Abdullah Shaikh


2026

While Large Language Models (LLMs) excel in many general NLP tasks, their formal reasoning capabilities are often compromised by content effects, demonstrating a measurable bias towards real-world plausibility. In this paper, we present our system for SemEval-2026 Task 11, which evaluates the ability of models to disentangle formal logic from content across 12 languages with and without distractor premises. We address this challenge using mDeBERTa-v3 networks fine-tuned on a synthetic, rule-based dataset of syllogistic schemes to avoid the semantic noise of LLM-augmented data.

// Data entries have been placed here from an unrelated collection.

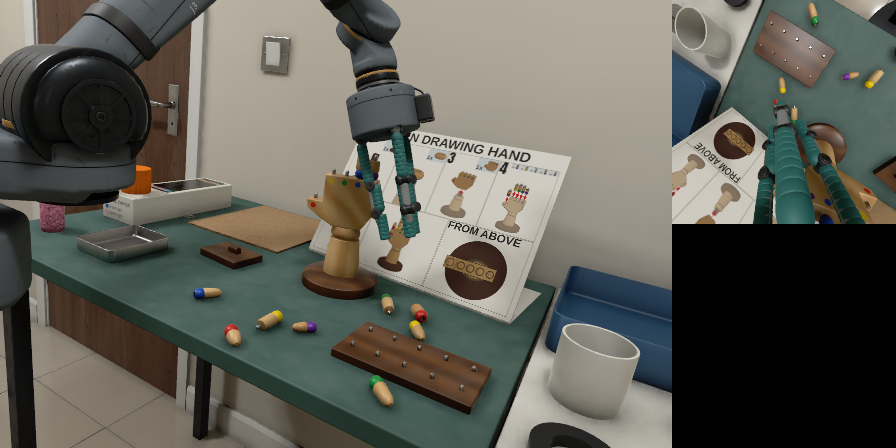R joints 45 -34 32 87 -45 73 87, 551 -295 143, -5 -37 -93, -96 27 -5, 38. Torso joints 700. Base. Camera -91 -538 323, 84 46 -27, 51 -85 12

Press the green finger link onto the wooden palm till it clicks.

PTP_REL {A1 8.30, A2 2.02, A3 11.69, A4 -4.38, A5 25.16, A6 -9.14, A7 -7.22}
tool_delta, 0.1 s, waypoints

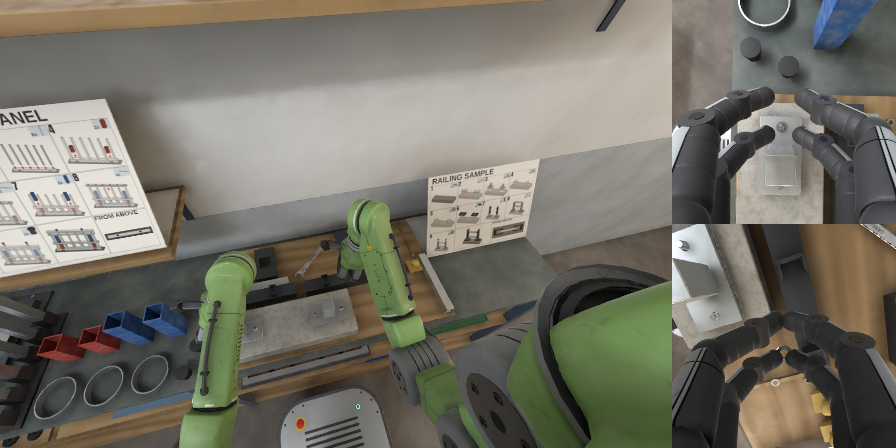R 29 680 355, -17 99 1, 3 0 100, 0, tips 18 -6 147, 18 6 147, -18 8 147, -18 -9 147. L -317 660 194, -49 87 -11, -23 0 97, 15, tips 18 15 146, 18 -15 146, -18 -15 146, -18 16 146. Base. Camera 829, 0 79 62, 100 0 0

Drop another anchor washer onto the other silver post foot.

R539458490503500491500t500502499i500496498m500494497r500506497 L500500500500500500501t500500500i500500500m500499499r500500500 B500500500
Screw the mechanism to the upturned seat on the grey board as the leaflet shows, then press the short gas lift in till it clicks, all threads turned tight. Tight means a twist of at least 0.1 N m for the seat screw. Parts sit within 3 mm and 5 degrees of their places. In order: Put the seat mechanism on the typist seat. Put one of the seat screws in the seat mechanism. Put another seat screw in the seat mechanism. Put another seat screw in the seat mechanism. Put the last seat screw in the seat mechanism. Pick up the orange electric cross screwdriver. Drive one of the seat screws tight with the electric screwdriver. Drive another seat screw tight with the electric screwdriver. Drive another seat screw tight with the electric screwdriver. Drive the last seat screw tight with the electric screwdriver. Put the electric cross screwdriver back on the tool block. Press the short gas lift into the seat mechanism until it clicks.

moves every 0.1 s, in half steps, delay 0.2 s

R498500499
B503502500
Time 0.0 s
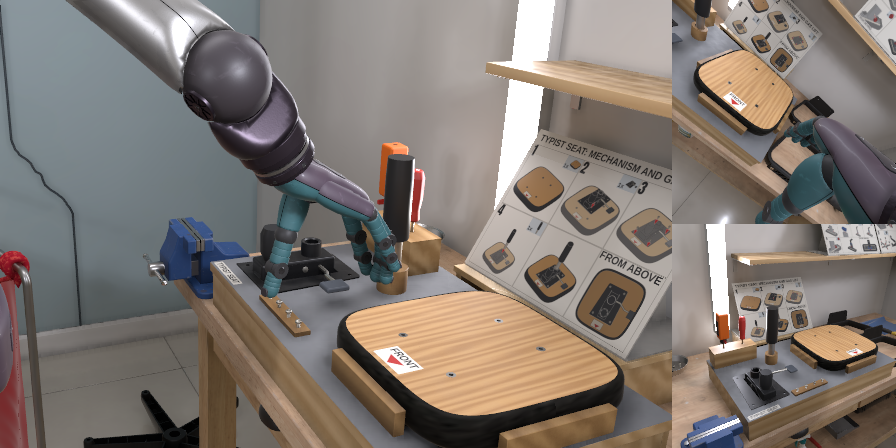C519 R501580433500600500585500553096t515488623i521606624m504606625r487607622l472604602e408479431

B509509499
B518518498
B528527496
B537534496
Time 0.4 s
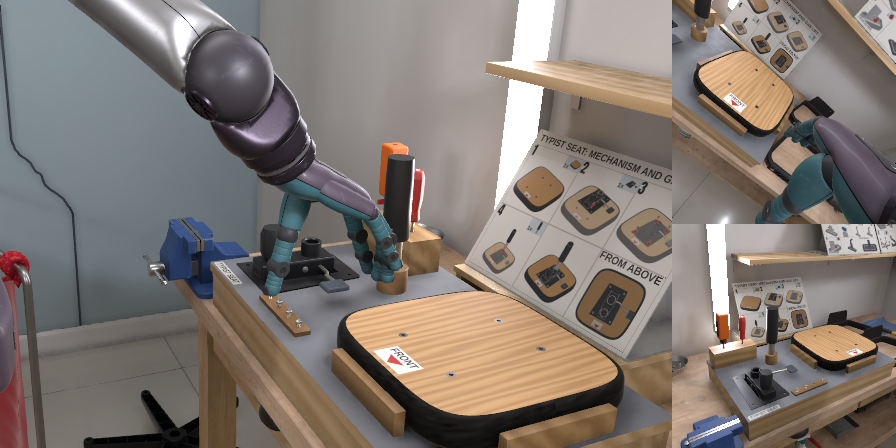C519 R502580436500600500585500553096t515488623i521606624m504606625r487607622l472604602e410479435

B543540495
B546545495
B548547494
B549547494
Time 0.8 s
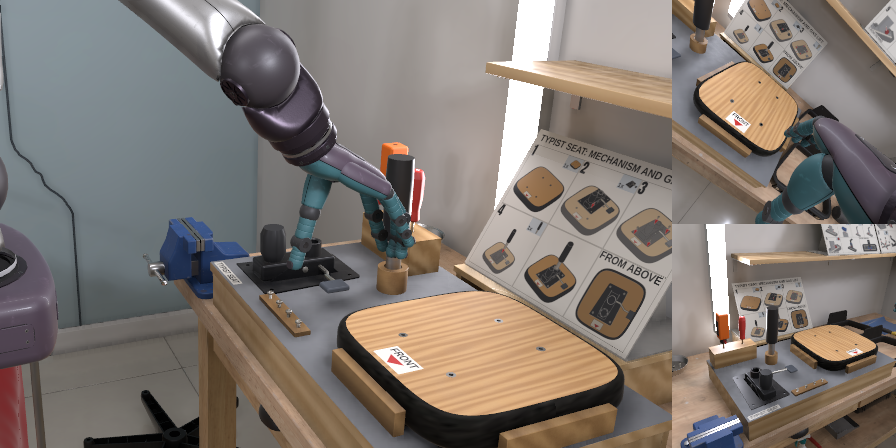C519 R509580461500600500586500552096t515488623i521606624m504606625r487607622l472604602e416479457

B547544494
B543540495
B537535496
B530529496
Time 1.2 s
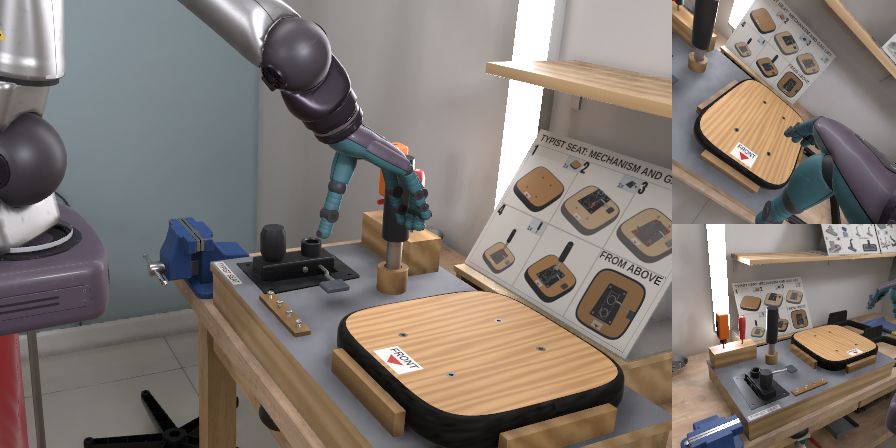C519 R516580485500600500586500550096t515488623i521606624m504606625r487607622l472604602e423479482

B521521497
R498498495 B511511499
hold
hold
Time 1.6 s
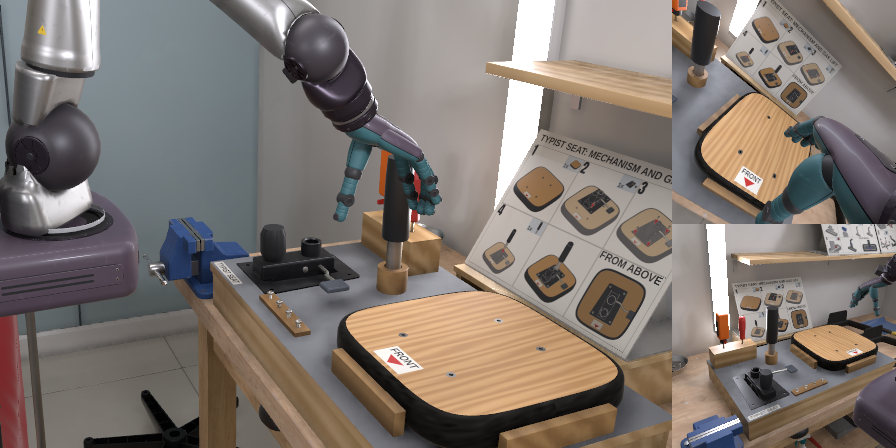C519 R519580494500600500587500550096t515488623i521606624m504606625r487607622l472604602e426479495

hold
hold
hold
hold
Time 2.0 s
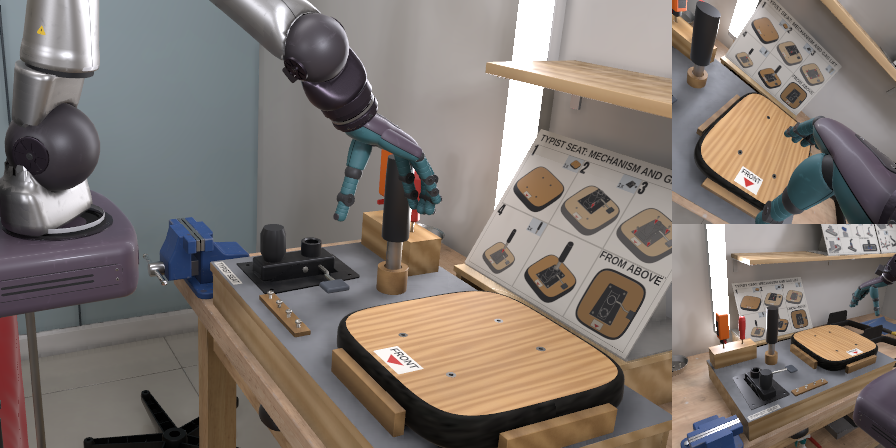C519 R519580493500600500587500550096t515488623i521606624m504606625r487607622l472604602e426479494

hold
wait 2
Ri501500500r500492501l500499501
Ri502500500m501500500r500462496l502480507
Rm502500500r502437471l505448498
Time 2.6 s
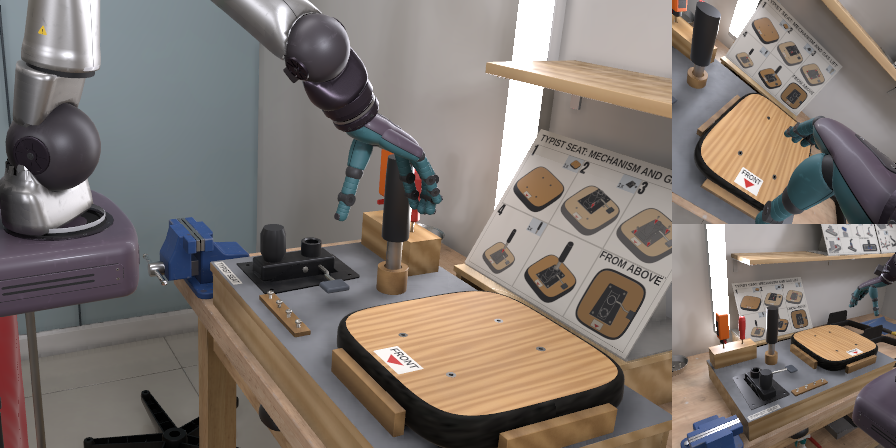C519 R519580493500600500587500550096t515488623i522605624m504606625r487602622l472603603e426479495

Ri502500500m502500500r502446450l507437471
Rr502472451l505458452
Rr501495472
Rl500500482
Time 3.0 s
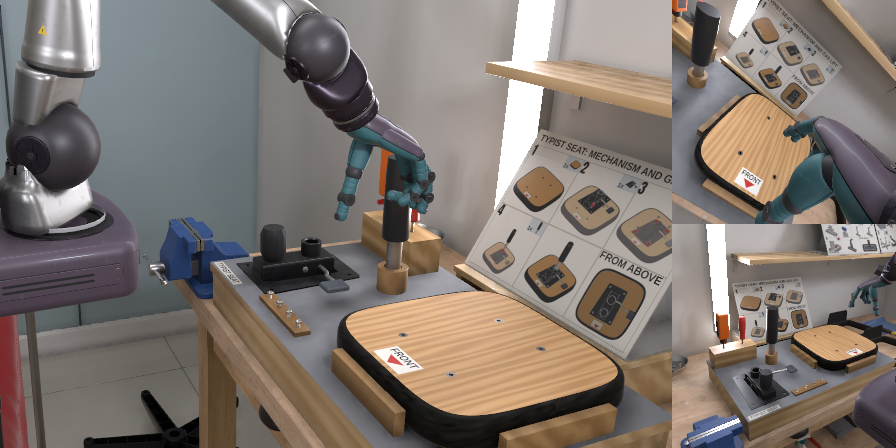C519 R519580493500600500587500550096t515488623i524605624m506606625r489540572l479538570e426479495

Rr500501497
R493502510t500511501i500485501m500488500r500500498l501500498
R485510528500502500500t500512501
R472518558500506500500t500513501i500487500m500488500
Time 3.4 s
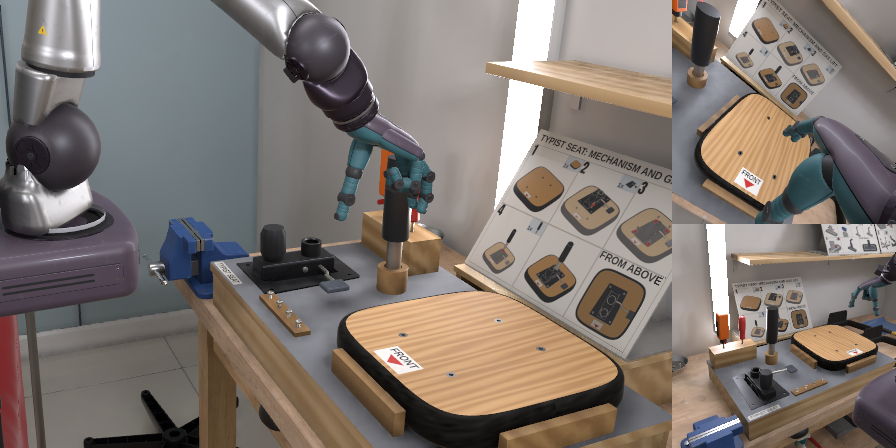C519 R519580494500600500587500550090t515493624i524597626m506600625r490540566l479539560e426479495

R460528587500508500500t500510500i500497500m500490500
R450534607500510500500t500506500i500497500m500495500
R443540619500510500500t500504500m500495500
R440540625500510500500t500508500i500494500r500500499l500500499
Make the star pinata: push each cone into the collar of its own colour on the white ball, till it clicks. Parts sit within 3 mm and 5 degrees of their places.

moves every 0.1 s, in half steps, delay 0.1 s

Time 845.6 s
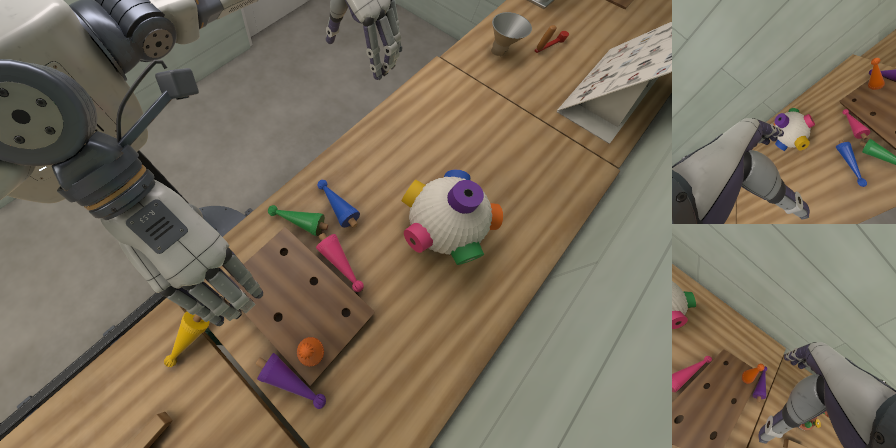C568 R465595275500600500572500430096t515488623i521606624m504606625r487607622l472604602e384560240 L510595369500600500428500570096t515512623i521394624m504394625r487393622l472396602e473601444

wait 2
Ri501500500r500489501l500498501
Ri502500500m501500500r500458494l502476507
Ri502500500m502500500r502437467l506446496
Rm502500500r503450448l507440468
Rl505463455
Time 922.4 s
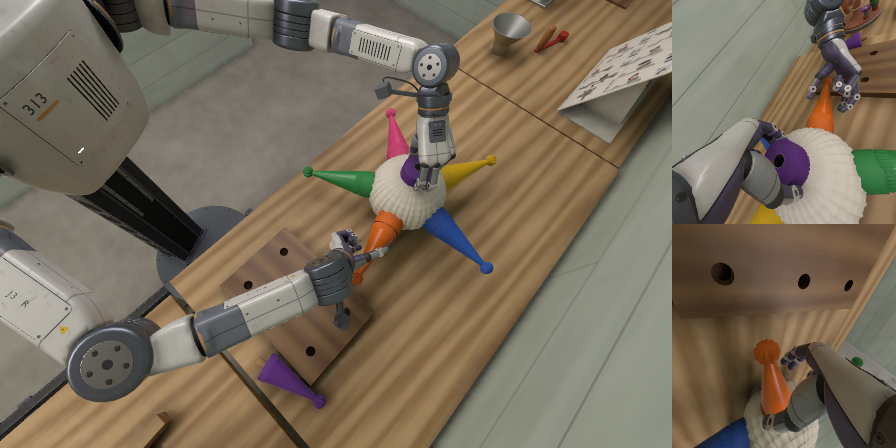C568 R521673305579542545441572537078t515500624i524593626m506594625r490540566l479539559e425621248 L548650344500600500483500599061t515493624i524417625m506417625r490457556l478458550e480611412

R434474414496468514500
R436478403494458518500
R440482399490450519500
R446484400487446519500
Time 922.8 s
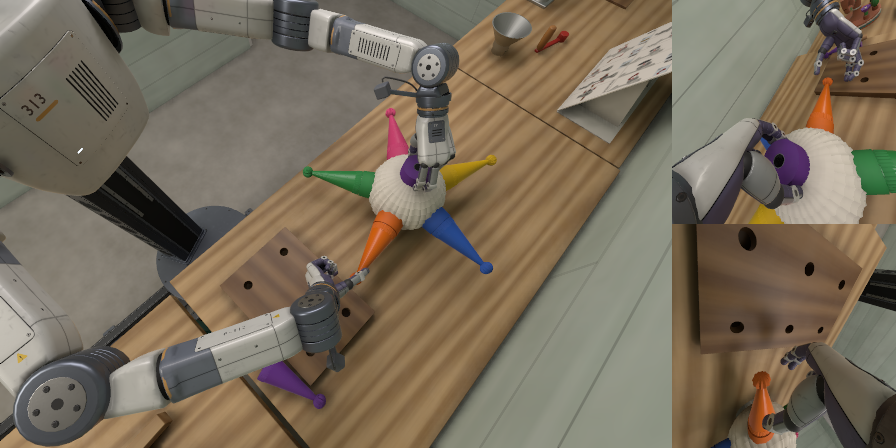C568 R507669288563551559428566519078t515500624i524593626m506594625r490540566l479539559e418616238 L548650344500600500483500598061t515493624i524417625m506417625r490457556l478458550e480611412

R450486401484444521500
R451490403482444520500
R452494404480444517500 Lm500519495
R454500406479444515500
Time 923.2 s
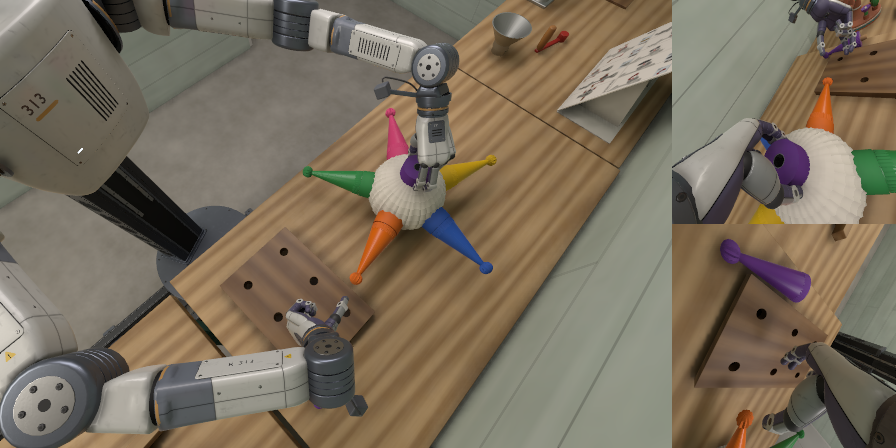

To explicitly decouple plausibility from logical structure, our training pipeline employs a multi-objective loss function combining Adaptive Group Distributionally Robust Optimization (DRO), a scheduled differentiable bias penalty, and KL-Divergence consistency regularization. Our system achieved #1 ranks and perfect Ranking Scores (100.0) with 0.00% bias and 100.0% accuracy on Subtask 1 (English), Subtask 2 (Noisy English), and Subtask 3 (Multilingual). On the highly complex Subtask 4 (Noisy Multilingual), the system achieved the 6th rank with 89.06% Accuracy and F1-score, alongside a limited 2.89% Bias and a 37.78 Ranking Score. Our dataset generation engine and codebase are publicly available to facilitate future work on robust logical reasoning.